2. Will usage of Qlik APIs through the Call URL block or other generic connectors count towards third-party runs?
Yes, when these blocks and connectors are used to make API requests to Qlik APIs, they will still count towards third-party runs. If you are missing blocks or functionality in a Qlik connector, please create an improvement request on our Ideation portal or support an existing request.
3. Will the new packaging have an included amount of third-party runs?
Yes, the new packaging will continue to provide some third-party runs for most editions of Qlik Cloud. Details are available in the above section "Packaging details".
4. Why are some automations with third-party blocks missing the label "Contains third-party blocks"?
An automation will only receive the label when someone performs a manual run or saves it in the editor. We are planning a new update that will apply this label to all automations with active third-party blocks regardless of someone saving them or not.
Please note that regardless of this label being on an automation or not, automation runs will still be evaluated and receive a correct billable yes/no label.
I think this is a great move - although need to see the pricing & packaging for the third-party runs. It means customers don't need to purchase more automations (or come up with strange architectures to avoid that) just to run more reloads in Qlik Cloud.

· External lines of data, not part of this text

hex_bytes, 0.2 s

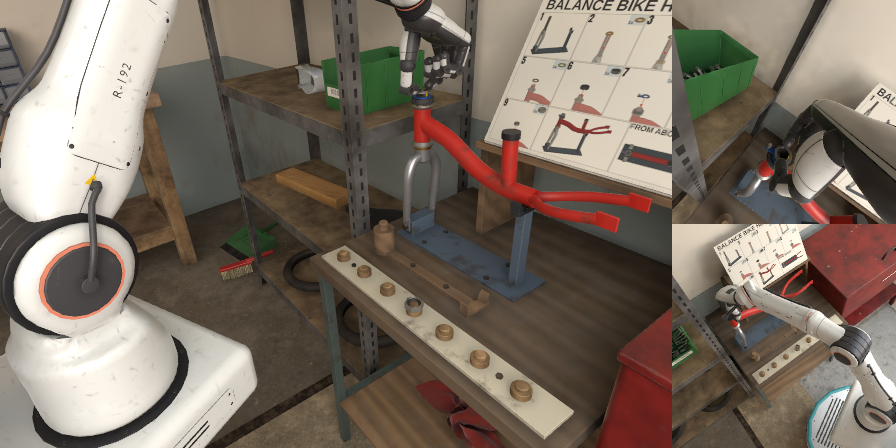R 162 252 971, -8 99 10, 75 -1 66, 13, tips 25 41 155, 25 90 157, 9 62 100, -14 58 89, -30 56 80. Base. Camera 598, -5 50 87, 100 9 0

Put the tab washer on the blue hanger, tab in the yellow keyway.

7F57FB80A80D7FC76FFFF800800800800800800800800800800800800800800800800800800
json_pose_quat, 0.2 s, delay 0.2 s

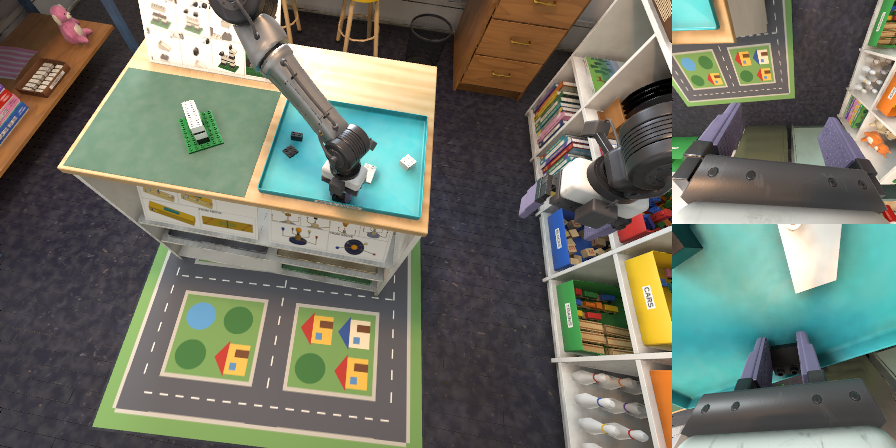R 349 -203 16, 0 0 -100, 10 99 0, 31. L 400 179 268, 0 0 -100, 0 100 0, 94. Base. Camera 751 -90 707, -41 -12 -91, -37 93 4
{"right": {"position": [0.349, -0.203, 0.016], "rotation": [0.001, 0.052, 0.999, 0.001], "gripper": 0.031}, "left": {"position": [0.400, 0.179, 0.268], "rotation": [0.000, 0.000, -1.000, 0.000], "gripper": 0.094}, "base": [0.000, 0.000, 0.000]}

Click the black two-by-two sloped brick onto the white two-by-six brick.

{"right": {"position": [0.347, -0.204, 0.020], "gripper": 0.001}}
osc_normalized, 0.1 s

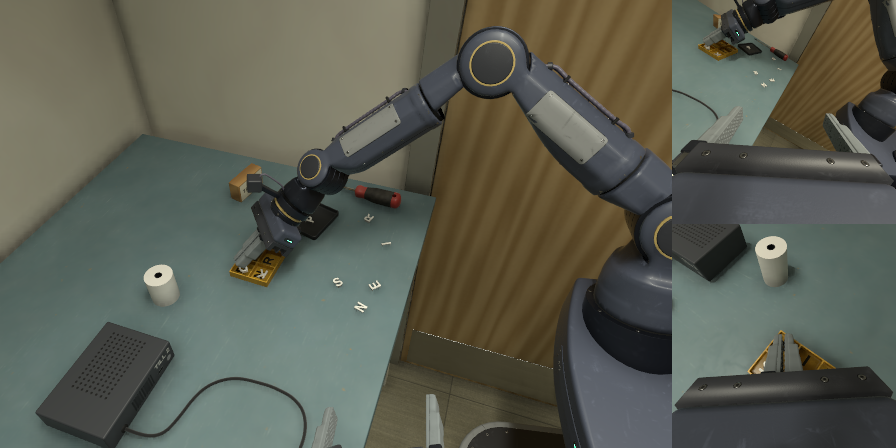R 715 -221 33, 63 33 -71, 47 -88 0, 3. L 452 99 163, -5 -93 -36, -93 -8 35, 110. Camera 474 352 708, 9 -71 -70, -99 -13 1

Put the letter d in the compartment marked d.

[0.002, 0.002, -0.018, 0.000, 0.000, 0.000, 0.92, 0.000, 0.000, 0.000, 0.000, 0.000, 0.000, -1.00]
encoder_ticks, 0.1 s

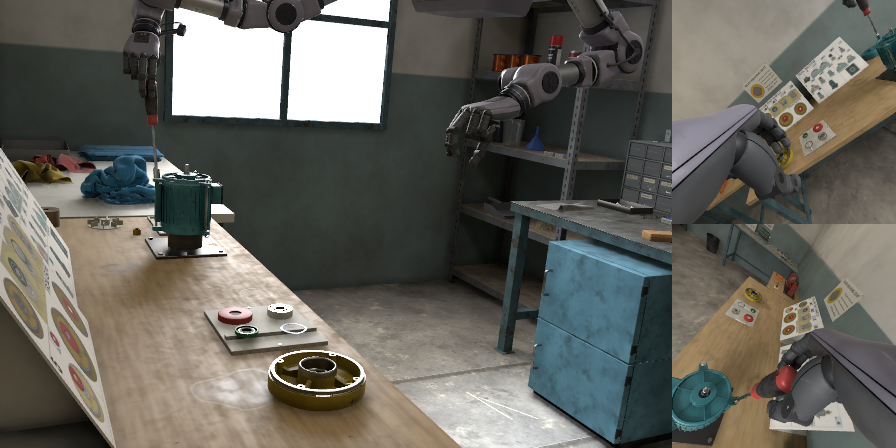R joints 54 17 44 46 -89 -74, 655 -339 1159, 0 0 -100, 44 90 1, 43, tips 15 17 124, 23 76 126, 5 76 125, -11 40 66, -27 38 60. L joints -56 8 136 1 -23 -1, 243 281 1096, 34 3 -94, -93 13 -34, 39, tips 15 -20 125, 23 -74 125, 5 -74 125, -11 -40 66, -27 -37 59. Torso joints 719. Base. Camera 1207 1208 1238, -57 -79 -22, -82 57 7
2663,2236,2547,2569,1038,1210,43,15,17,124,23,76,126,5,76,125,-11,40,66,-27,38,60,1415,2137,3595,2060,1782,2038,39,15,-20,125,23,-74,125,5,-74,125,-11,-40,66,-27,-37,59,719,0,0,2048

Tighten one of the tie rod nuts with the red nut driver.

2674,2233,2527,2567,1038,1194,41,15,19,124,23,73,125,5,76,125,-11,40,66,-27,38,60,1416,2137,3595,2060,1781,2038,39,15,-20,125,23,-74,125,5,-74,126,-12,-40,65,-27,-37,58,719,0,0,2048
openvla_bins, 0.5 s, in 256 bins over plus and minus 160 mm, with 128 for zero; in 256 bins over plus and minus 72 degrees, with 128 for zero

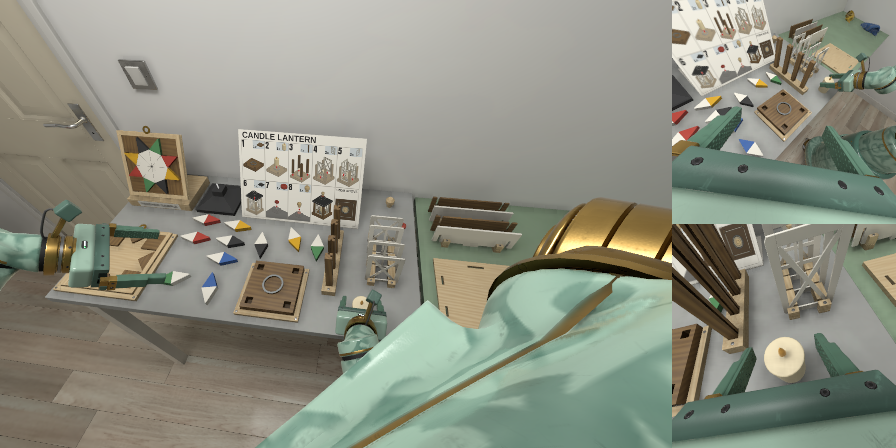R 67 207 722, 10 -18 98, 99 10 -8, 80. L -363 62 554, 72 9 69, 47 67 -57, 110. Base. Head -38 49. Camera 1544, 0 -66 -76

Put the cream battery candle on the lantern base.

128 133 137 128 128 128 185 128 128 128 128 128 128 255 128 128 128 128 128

@Emile_Koslowski - One question: Will standard runs still count against concurrent automation runs? We've seen some customers hitting the maxConcurrentAutomationRuns limit of 5 (or 10, depending on which document you look at) with reload automations so this is an important question.
I think this is a great change but a couple of thoughts come to mind.

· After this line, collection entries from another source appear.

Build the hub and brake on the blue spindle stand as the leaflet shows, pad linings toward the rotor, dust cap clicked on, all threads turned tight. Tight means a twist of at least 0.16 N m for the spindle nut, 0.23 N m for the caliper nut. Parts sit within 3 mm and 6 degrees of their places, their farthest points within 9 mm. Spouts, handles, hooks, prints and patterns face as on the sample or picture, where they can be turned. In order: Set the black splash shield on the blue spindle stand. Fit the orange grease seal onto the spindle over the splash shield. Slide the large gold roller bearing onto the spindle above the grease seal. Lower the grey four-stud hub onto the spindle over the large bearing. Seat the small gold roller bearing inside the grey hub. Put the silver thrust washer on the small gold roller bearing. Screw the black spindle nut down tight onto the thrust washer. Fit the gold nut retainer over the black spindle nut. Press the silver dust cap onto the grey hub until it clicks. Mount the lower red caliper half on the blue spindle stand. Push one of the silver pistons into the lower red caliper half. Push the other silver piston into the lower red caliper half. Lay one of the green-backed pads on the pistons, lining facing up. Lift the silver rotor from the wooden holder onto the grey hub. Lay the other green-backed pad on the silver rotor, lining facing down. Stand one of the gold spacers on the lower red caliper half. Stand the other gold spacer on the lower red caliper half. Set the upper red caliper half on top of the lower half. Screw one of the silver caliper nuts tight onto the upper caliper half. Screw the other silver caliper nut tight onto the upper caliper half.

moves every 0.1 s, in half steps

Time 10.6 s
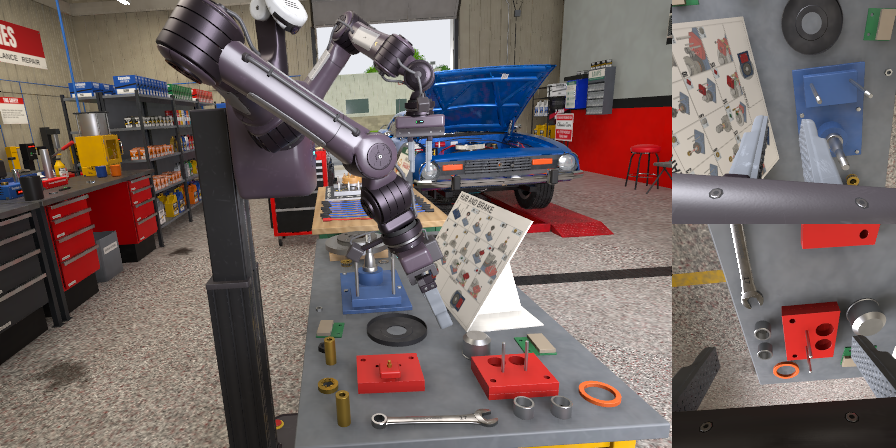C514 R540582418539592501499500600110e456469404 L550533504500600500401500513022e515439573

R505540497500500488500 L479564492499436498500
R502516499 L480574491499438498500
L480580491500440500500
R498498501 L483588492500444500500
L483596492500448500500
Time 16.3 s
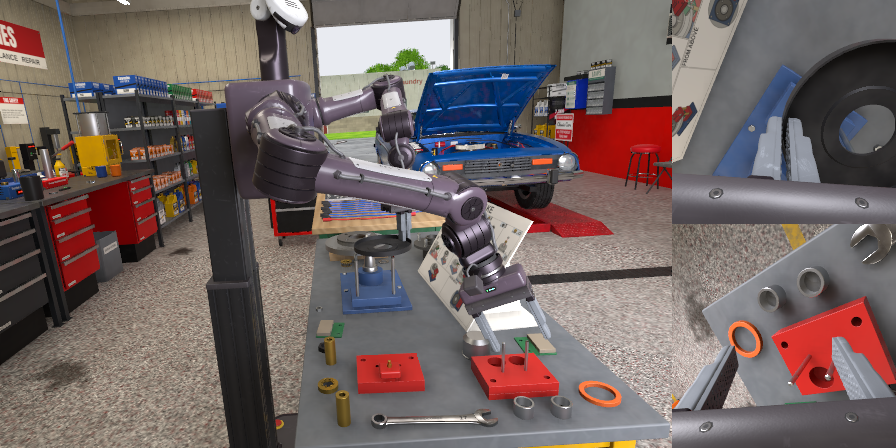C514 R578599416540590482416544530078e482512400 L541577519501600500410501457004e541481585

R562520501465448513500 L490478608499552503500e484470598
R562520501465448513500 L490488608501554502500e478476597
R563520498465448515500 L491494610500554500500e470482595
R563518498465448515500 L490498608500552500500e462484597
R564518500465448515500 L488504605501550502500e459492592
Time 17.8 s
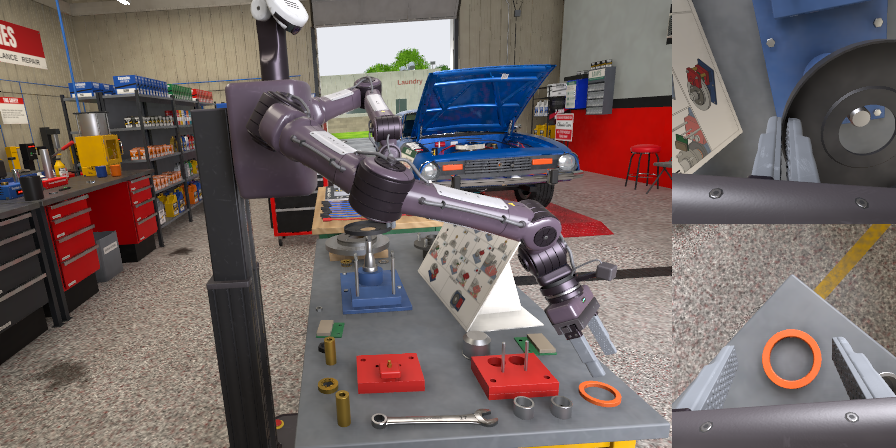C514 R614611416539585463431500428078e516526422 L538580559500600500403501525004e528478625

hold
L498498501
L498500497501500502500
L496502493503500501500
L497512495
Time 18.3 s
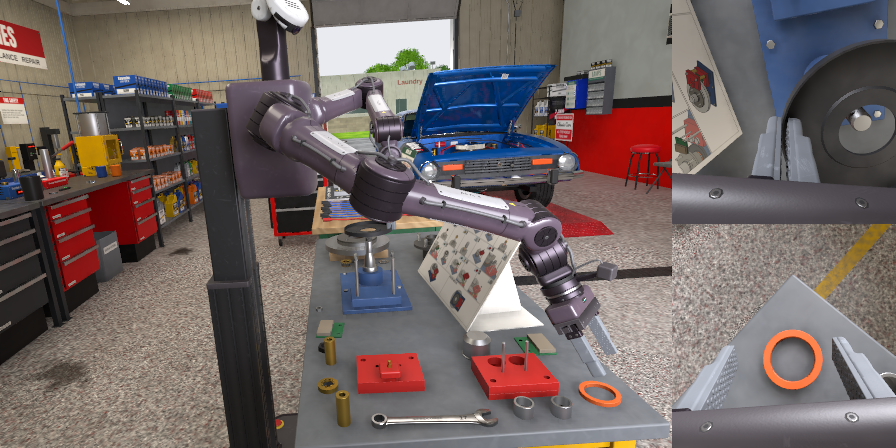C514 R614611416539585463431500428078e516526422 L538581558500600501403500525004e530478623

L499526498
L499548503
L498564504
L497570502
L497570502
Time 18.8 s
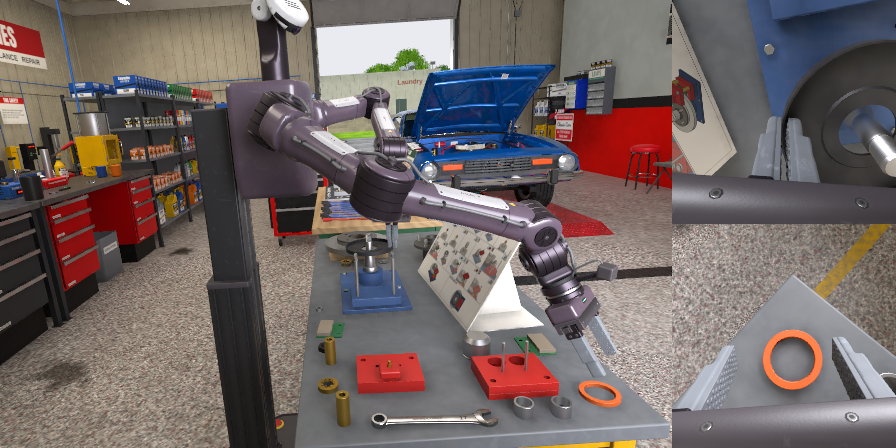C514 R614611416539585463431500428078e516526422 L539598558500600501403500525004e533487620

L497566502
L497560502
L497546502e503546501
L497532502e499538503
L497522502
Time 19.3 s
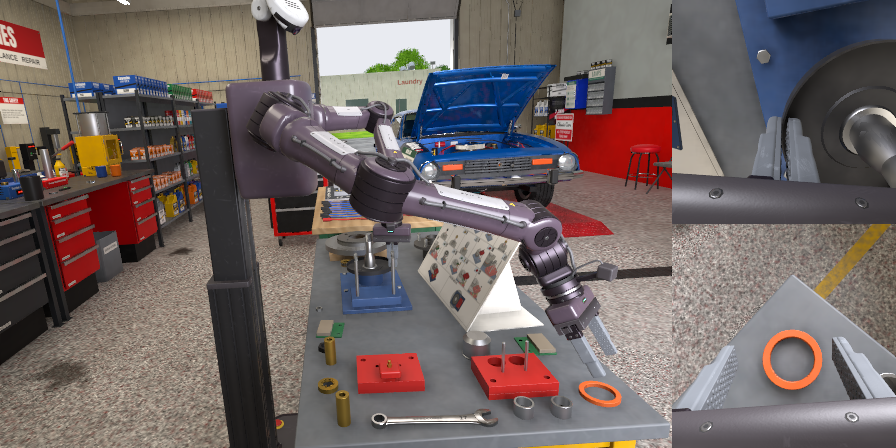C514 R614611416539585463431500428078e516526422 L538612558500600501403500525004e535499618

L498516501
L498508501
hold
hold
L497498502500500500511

I was working on some OEM use cases where we were hydrating a new tenant by grabbing content from a parent tenant. In this case I was using the generic api connector to perform actions on the child tenant. It would be helpful to either enable the native blocks to connect to other tenants or duplicate some of the native blocks with a configuration option to connect to another tenant.
I'm looking forward to how this will work out.
Thanks
Chris
Hi @AlexOmetis & @chriscammers , thanks for the questions, I've added an FAQ section to the document.

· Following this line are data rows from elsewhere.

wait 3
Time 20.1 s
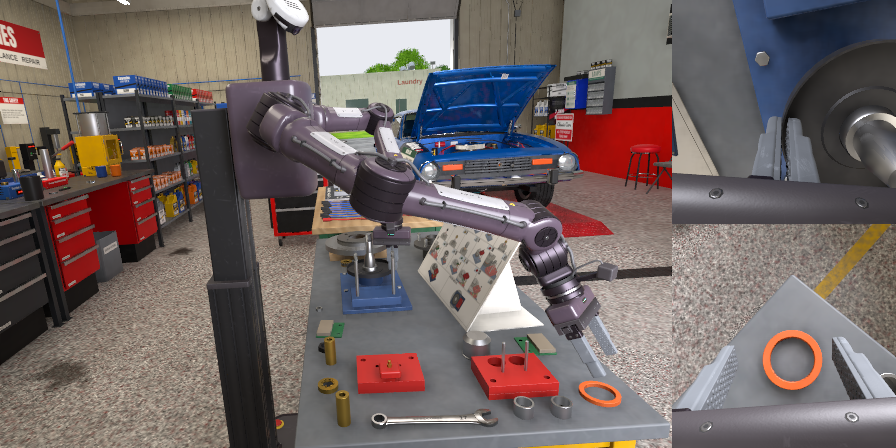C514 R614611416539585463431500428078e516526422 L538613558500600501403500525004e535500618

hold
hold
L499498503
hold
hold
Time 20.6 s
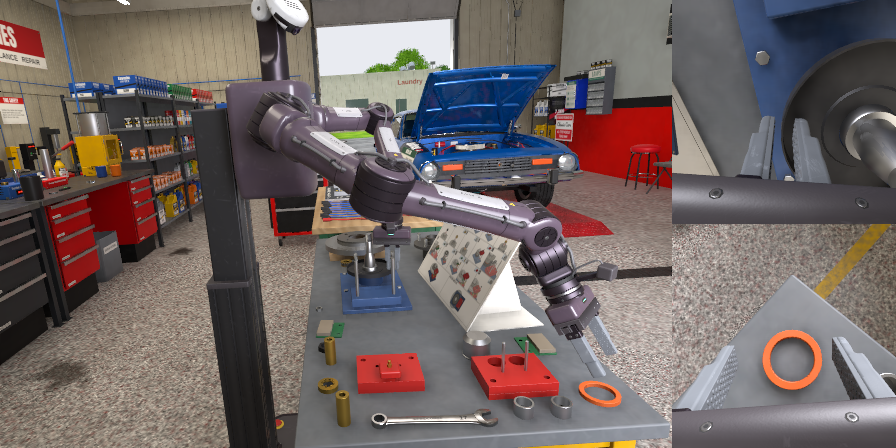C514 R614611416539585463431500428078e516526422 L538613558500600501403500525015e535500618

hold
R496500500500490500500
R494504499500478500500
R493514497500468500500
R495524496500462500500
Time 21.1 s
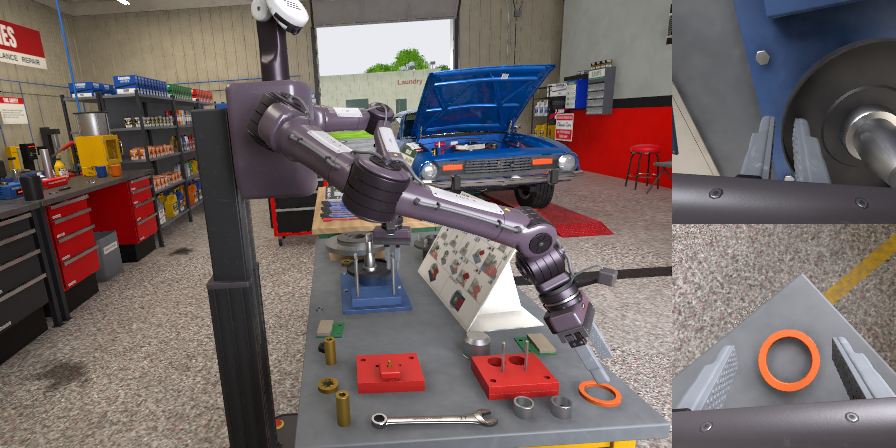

Possible to have the details in the connector part so customer can know which is 3rd party and not quickly by looking at it ,? @Emile_Koslowski
@AlexOmetis The high concurrent runs we see with many customers caused by using Automations for Reload. Beside a native solution coming my recommendation is always to not use do reload and wait. Most Reload automations just run and wait for Reloads and this way block slots. You can build better solutions by just use the Webhooks to trigger when reload finished and then check if this should start a new Reload. This way Automation runs a few seconds and not hours.
@DanielZandersQlik Yes, now that first-party automations aren't counted against your allowance customers can architect much more nimble setups like that. Just getting rid of licensing workarounds is a big benefit - e.g. before it was better to have an automation running pretty much permanently (until it times out, when you trigger it again) to execute an every-5-minutes reload than it was to have it just run every 5 minutes.
Is there any information available somewhere about the price for this third-party run?
April 2nd is coming soon, and some practices—such as writing a message on tools like Teams or Slack when a reload finishes or a new user connects to the tenant—should be reconsidered
Hello,
we have a customer that had purchased 20.000 automation runs, but now the customer suddenly has 2.000 3rd party automation runs in the overview?
It was by understanding from the post, that any purchased automation runs would be converted into 3rd party automation runs?
This is great, and it was really helpful to see the next steps for the product.
However, one key piece of information is missing—something many people are eager to know: What are the available quantities for each type of automation moving forward?
Will every environment now have 400,000 Standard Automations and 5,000 Third-Party Automations? What’s the new rule?
@adam_groenbeck
I had a similar case—I had to request the renewals team to adjust it by allocating the 20K to the third party, and they quickly resolved it.